D_output_fake, D_logits_fake = discriminator (G, reuse = True )

# loss function definition

def loss_func (logits_in, labels_in):

  return tf.reduce_mean (tf.nn.sigmoid_cross_entropy_with_logits (

logits = logits_in, labels = labels_in))


# Anti-aliasing for generalization

D_real_loss = loss_func (D_logits_real, tf.ones_like (D_logits_real) * 0.9 )

D_fake_loss = loss_func (D_logits_fake, tf.zeros_like (D_logits_real))

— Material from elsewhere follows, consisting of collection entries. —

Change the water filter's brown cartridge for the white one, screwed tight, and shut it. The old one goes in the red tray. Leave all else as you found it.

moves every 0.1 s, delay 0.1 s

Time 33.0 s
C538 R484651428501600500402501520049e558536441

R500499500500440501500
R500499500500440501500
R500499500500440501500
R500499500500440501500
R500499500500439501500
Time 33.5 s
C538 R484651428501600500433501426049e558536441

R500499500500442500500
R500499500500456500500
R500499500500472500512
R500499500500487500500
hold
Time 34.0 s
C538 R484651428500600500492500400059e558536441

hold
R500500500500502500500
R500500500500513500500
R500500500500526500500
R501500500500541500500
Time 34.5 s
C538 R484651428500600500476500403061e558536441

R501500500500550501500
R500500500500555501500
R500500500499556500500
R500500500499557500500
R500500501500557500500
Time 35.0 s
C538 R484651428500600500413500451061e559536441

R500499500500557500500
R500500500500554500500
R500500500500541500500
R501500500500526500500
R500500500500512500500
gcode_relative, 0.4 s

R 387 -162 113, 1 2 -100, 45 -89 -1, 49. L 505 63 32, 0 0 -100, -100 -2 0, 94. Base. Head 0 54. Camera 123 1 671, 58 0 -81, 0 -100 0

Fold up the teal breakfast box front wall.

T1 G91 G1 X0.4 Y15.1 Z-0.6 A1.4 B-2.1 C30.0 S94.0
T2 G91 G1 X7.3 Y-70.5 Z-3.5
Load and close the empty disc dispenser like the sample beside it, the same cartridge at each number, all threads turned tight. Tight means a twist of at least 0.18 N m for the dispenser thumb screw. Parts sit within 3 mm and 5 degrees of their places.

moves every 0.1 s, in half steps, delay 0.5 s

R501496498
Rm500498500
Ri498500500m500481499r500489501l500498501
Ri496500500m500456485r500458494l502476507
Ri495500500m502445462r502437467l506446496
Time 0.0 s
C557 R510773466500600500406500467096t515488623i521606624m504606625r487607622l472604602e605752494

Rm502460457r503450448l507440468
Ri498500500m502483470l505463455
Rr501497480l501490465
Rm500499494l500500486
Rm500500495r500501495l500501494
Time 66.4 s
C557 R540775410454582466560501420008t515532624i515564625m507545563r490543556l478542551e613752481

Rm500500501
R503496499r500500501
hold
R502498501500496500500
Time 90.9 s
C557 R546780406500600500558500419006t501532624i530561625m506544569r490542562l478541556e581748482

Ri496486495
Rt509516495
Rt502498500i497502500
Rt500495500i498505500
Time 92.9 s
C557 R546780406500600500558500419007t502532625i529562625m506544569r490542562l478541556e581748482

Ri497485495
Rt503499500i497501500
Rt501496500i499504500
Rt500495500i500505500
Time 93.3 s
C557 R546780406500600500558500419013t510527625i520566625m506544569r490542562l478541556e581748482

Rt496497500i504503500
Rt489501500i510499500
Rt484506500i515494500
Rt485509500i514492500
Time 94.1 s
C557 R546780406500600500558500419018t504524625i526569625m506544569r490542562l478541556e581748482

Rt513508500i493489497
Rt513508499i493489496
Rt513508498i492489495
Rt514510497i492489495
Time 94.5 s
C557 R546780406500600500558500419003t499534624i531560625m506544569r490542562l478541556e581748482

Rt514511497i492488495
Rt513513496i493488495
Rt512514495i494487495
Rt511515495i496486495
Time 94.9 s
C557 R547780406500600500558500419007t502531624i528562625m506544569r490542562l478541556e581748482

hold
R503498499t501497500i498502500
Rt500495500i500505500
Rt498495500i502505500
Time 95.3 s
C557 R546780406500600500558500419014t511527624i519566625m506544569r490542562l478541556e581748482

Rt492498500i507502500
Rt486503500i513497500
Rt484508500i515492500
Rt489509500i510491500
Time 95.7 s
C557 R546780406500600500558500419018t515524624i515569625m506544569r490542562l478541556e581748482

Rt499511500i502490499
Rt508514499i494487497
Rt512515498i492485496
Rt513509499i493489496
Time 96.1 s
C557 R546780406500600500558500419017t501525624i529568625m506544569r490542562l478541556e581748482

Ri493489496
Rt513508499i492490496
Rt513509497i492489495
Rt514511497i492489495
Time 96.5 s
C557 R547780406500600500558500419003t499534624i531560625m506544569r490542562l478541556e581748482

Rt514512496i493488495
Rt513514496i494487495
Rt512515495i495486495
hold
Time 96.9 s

D_loss = D_real_loss + D_fake_loss


G_loss = loss_func (D_logits_fake, tf.ones_like (D_logits_fake))

# determining learning rate, batch size,
# number of epochs and using the optimizer Adam

lr = 0.001 # learning rate

# Do this when multiple networks
# interact with each other friend

# returns all created variables (two
# scope variables) and makes the learner true

tvars = tf.trainable_variables () 

d_vars = [var for var in tvars if ` dis` in]

g_vars = [var for var in tvars if `gen` in]


D_trainer = tf.train.AdamOptimizer (lr) .minimize (D_loss, var_list = d_vars)

G_trainer = tf.train.AdamOptimizer (lr) .minimize (G_loss, var_list = g_vars)


batch_size = 100 # batch size

epochs = 500 # number of epochs. The higher the better the result

init = tf.global_variables_initializer ()

# create a session to train networks

samples = [] # generator examples

with tf.Session () as sess: (init)

for epoch in range (epochs):

  num_batches = mnist.train. num_examples / / batch_size


for i in range (num_batches):

batch = mnist.train.next_batch (batch_size)

batch_images = batch [ 0 ] .reshape ((batch_size, 784 ))

batch_images = batch_images * 2 - 1

batch_z = np.random.uniform ( - 1 , 1 , size = (batch_size, 100 ))

  _ = (D_trainer, feed_dict = {real_images: batch_images, z: batch_z})

_ = (G_trainer, feed_dict = {z: batch_z})


print ( "on epoch {} " . format (epoch))


sample_z = np.random.uniform ( - 1 , 1 , size = ( 1 , 100 ))

gen_sample = (generator (z, reuse = True ) ,

feed_dict = {z: sample_z})


samples.append (gen_sample)

# result after epoch 0

plt.imshow (samples [ 0 ]. reshape ( 28 , 28 ))

# result after epoch 499

plt.imshow (samples [ 49 ]. reshape ( 28 , 28 ))


 on epoch0 on epoch1 ... ... ... on epoch498 on epoch499 

Result after epoch 0:

Resulr after the 499th era:

So, from the above example, we can see that in the first image after the 0th epoch, pixels are scattered all over the place, and we couldn`t do anything from find out this.
But from the second image, we could see that the pixels are organized more systematically, and we could figure out that this is the number "7" that the code picked at random and the network was trying to clone it. In our example, we took 500 for the number of epochs. But you can increase this number to improve your score.